Xinlin Feng Xinlin Feng - 9 months ago 47
Scala Question

How to count occurrences of a word inside a Array in scala when using spark?

In spark, I have a RDD which is :

textRDD[Text]


Here "Text" is a class with:

(String, Array[String])


I wish to know in this RDD how many strings in the array are the same as my target string, so is there any way to count the number of that?

The first thing I have is something like:

val count = textRDD.aggregate(0)(seqOp, (acc1, acc2) => acc1 + acc2))

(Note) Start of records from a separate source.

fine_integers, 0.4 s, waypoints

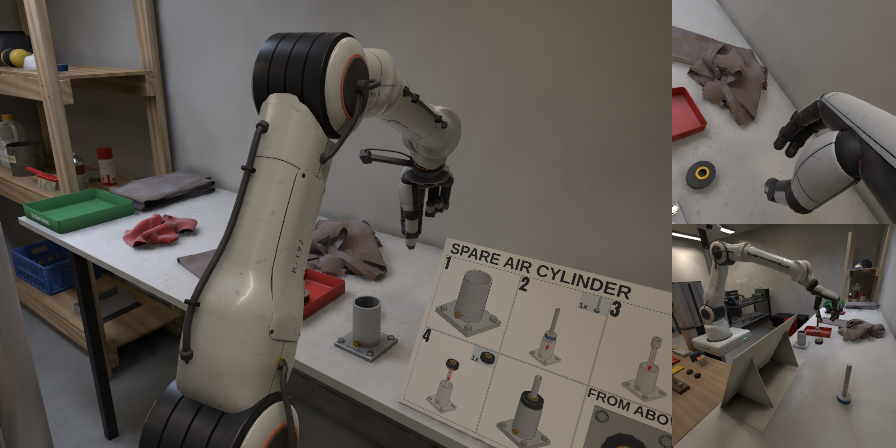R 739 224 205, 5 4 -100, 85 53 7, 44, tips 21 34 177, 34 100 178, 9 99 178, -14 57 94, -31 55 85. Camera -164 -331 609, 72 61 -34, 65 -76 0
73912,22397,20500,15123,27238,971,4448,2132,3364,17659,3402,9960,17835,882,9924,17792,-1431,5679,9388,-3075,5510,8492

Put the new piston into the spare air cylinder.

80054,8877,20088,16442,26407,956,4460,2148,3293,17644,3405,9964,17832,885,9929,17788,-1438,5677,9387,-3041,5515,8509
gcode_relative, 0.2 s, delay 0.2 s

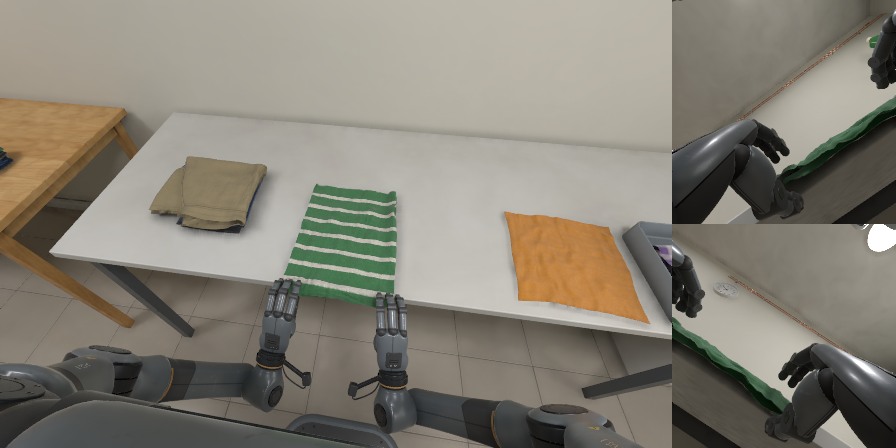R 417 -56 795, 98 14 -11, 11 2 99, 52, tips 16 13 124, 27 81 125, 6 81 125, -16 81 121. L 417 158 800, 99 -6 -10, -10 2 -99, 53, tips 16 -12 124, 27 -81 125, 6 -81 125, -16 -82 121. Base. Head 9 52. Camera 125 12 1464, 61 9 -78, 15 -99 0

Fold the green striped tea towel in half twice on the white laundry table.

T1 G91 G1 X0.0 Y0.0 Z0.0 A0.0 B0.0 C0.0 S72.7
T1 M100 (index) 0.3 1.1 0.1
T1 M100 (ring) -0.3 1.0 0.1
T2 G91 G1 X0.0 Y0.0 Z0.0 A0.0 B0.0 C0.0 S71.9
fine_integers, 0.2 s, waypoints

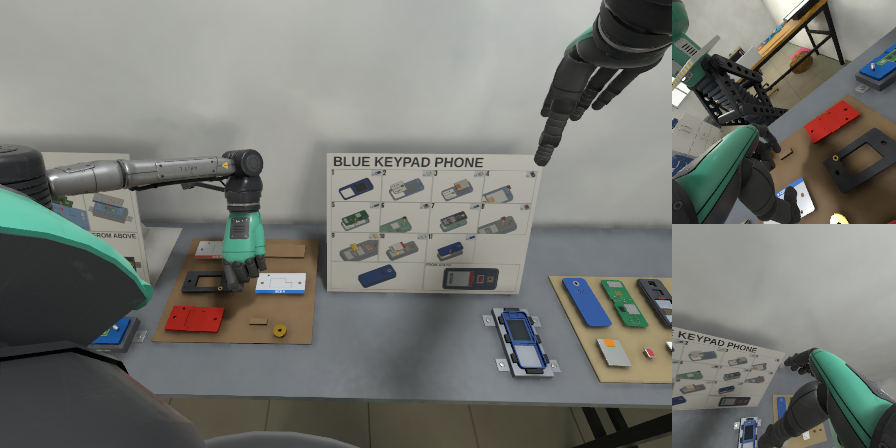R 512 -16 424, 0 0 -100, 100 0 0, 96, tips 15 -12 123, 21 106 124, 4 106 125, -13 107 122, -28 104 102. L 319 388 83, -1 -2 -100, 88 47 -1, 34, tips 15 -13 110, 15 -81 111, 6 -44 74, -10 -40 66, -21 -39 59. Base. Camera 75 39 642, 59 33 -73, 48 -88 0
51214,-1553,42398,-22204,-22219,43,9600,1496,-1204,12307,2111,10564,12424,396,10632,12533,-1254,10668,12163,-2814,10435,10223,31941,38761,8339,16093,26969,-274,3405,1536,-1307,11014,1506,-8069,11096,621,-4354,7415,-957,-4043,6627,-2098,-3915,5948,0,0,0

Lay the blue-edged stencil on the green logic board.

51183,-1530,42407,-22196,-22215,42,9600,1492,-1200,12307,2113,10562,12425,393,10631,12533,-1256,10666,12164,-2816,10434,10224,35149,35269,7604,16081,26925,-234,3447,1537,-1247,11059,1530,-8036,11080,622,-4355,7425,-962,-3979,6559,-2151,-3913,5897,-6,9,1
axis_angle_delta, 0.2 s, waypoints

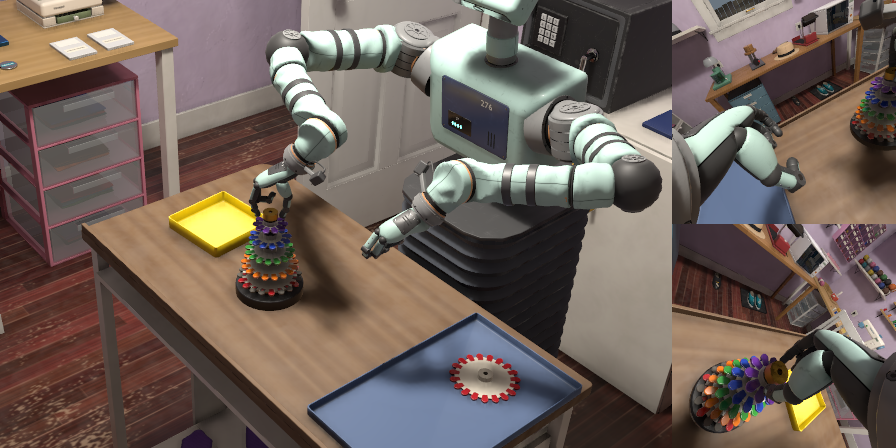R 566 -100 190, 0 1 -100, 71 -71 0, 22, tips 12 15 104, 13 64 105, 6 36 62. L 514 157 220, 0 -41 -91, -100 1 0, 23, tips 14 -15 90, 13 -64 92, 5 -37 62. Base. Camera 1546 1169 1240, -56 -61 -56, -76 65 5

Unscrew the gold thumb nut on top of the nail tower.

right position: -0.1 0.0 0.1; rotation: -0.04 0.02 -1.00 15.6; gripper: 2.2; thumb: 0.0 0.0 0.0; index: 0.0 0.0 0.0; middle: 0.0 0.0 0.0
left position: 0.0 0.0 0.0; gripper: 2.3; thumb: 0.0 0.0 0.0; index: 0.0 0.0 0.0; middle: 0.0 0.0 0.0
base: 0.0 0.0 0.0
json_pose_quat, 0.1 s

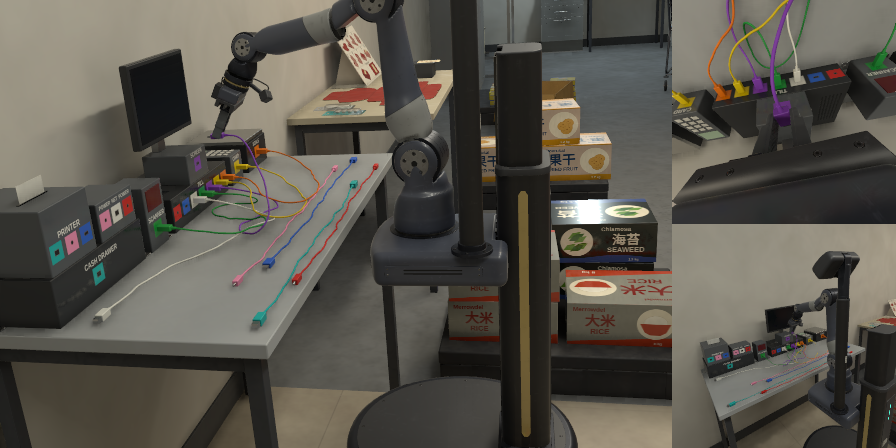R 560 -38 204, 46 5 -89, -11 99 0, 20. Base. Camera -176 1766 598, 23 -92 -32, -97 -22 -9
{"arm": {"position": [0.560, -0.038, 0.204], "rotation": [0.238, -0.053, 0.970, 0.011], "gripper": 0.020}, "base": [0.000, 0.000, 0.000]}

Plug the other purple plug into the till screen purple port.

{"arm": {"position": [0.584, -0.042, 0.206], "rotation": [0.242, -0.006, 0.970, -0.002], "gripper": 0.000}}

But I have no idea about how to design seqOp in this case.

For example:

textRDD = sc.parallelize(
List(
("s1", Array("this", "is", "a", "sentence", "about", math)),
("s2", Array("math", "is", "an", "english", "word", "in" "english")),
("s3", Array("computer", "science", "is", "a", "science", "with", "math"))
)


How can I count the num of "math"?

Answer Source

You can count the occurrences of a String s in an Array[String] a with the count method:

a.count(_ == s)

For the seqOp in your case above, you would need to add the accumulator:

val count = textRDD.aggregate(0)((acc, pair) => acc + pair._2.count(_ == pair._1), (acc1, acc2) => acc1 + acc2))

I'm not sure if that's what you want exactly, this aggregate would count the sum of all the occurrences of the keys in the arrays, not separated by key.

If you want the occurrences per key, you could use aggregateByKey:

textRDD.map(x => (x._1, (x._1,x._2)))
  .aggregateByKey(0)((acc, pair) => acc+ pair._2.count(_ == pair._1),(a1, a2) => a1 + a2)